Cox joined the Townsville Fire of the Women's National Basketball League (WNBL) in Australia for the 2024–25 season. She was named WNBL Defensive Player of the Year. She re-joined the Fire for the 2025–26 season, but suffered a season-ending injury on New Year's Eve.

==Career statistics==

===WNBA===
====Regular season====

| Year | Team | GP | GS | MPG | FG% | 3P% | FT% | RPG | APG | SPG | BPG | TO | PPG |
| 2020 | Indiana | 14 | 1 | 13.1 | .419 | .500 | .733 | 3.3 | 1.4 | 0.4 | 0.3 | 0.8 | 3.6 |
| 2021 | Indiana | 11 | 0 | 8.6 | .316 | .333 | 1.000 | 2.0 | 0.3 | 0.4 | 0.3 | 0.6 | 1.4 |
| Los Angeles | 15 | 0 | 14.0 | .413 | .200 | .778 | 3.7 | 0.6 | 0.7 | 0.9 | 0.6 | 3.5 |
| 2023 | Connecticut | 1 | 0 | 0.0 | — | — | — | 0.0 | 0.0 | 0.0 | 0.0 | 0.0 | 0.0 |
| Career | 2 years, 2 teams | 41 | 1 | 11.9 | .398 | .357 | .771 | 3.0 | 0.8 | 0.5 | 0.5 | 0.7 | 2.9 |

===College===

| Year | Team | GP | GS | MPG | FG% | 3P% | FT% | RPG | APG | SPG | BPG | TO | PPG |
|---|---|---|---|---|---|---|---|---|---|---|---|---|---|
| 2016–17 | Baylor | 37 | 1 | 13.4 | .433 | .412 | .747 | 4.1 | 1.2 | 0.4 | 1.4 | 1.1 | 7.6 |
| 2017–18 | Baylor | 34 | 34 | 30.2 | .516 | .304 | .748 | 9.7 | 2.9 | 1.1 | 2.7 | 1.7 | 15.3 |
| 2018–19 | Baylor | 38 | 38 | 29.5 | .522 | .306 | .734 | 8.3 | 3.7 | 0.8 | 2.6 | 1.5 | 13.0 |
| 2019–20* | Baylor | 22 | 22 | 30.2 | .463 | .333 | .614 | 8.4 | 3.6 | 1.3 | 2.7 | 1.6 | 12.5 |
| Career |  | 131 | 95 | 25.2 | .492 | .322 | .725 | 7.5 | 2.8 | 0.8 | 2.3 | 1.5 | 12.0 |

- 2020 NCAA tournament canceled due to COVID-19 pandemic

==Personal life==
Cox was diagnosed with type 1 diabetes at the age of 7. She wears an insulin pump during games. In each season of Cox's Baylor career, the Lady Bears played a preseason type 1 diabetes benefit game.

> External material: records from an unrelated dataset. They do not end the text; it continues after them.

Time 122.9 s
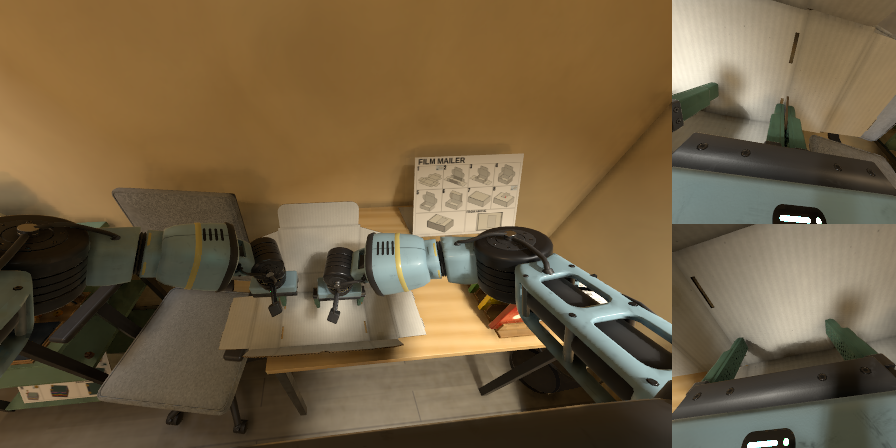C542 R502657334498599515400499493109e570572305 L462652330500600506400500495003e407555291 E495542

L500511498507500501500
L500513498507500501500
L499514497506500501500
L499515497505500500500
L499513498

The 2019 edition of the game, in Cox's final season at Baylor, was especially significant for her personally, as the opponent was defending NCAA Division II champion Lubbock Christian, which featured her younger sister Whitney—who had been diagnosed with the disease at age 17—as a freshman reserve. Near the end of the 2019–20 season, the United States Basketball Writers Association announced that both sisters would receive the Pat Summitt Most Courageous Award for their basketball and community involvement in the face of their condition.